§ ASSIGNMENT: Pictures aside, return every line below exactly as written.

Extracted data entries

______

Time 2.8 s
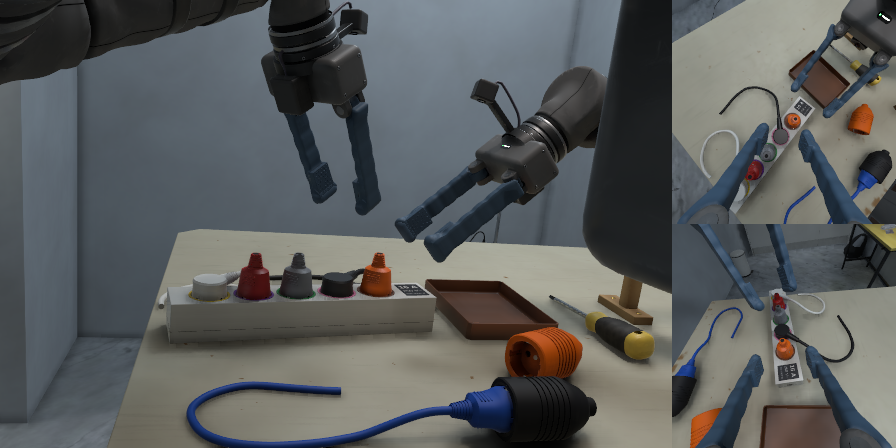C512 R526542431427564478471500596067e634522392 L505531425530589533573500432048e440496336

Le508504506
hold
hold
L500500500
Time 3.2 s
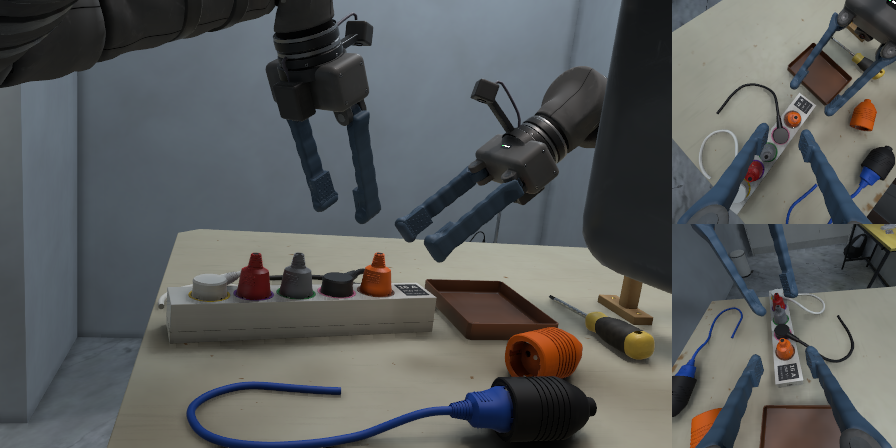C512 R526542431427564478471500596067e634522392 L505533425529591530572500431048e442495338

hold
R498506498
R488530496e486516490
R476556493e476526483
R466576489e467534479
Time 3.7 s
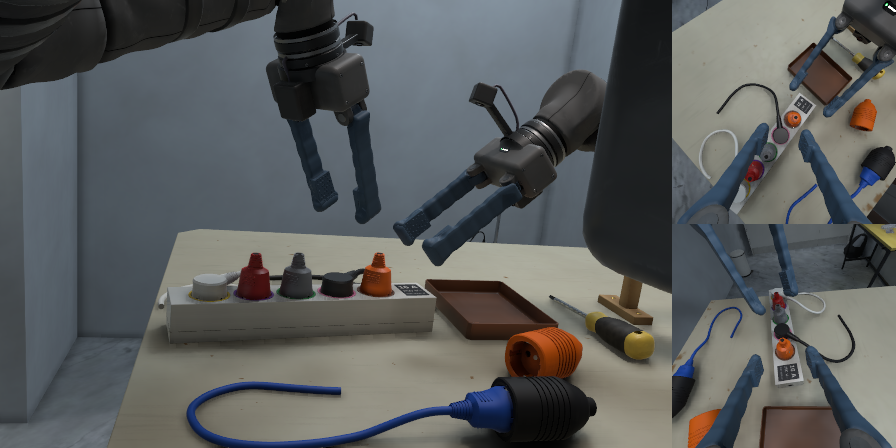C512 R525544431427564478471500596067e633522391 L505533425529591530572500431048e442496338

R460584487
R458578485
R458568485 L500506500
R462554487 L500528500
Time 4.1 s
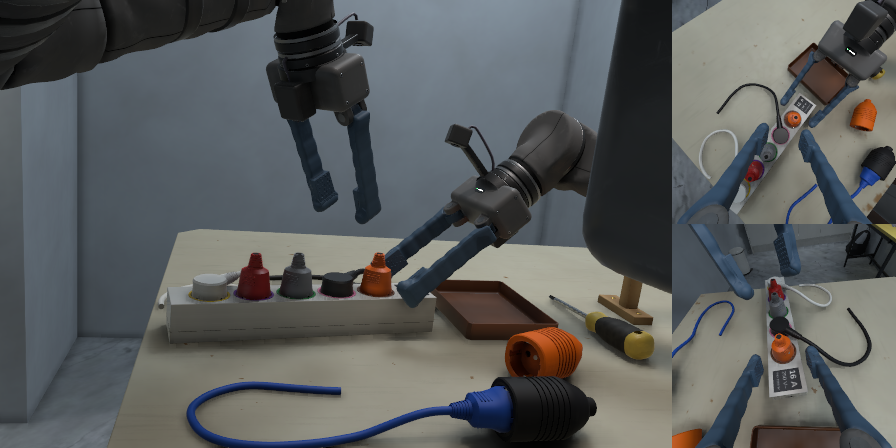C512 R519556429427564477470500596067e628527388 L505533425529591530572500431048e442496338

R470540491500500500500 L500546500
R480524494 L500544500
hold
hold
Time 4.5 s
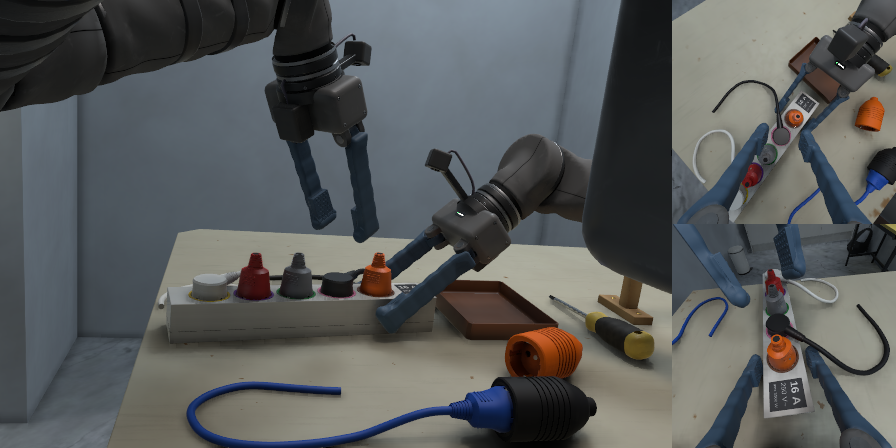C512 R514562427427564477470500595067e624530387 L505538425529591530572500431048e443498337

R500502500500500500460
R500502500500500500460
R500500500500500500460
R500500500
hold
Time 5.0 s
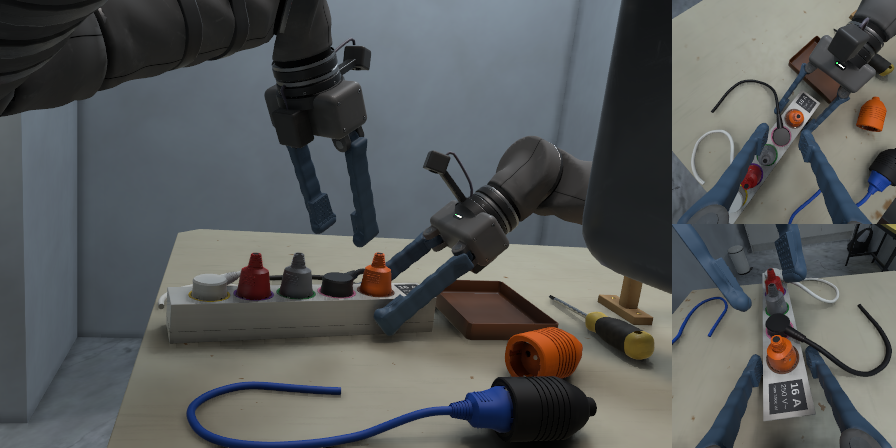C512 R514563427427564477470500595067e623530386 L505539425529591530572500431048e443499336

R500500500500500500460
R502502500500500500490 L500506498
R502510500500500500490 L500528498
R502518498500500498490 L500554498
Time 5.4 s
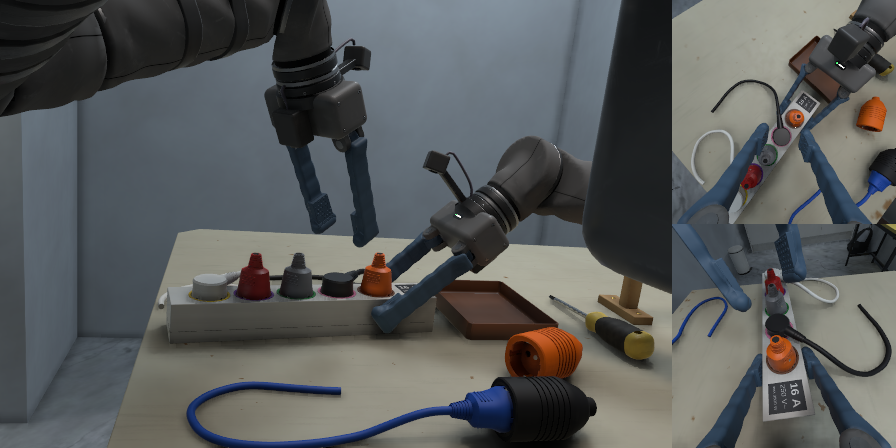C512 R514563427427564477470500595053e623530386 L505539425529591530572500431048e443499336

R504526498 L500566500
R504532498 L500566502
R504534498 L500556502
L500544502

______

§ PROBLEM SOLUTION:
Time 2.8 s
C512 R526542431427564478471500596067e634522392 L505531425530589533573500432048e440496336

Le508504506
hold
hold
L500500500
Time 3.2 s
C512 R526542431427564478471500596067e634522392 L505533425529591530572500431048e442495338

hold
R498506498
R488530496e486516490
R476556493e476526483
R466576489e467534479
Time 3.7 s
C512 R525544431427564478471500596067e633522391 L505533425529591530572500431048e442496338

R460584487
R458578485
R458568485 L500506500
R462554487 L500528500
Time 4.1 s
C512 R519556429427564477470500596067e628527388 L505533425529591530572500431048e442496338

R470540491500500500500 L500546500
R480524494 L500544500
hold
hold
Time 4.5 s
C512 R514562427427564477470500595067e624530387 L505538425529591530572500431048e443498337

R500502500500500500460
R500502500500500500460
R500500500500500500460
R500500500
hold
Time 5.0 s
C512 R514563427427564477470500595067e623530386 L505539425529591530572500431048e443499336

R500500500500500500460
R502502500500500500490 L500506498
R502510500500500500490 L500528498
R502518498500500498490 L500554498
Time 5.4 s
C512 R514563427427564477470500595053e623530386 L505539425529591530572500431048e443499336

R504526498 L500566500
R504532498 L500566502
R504534498 L500556502
L500544502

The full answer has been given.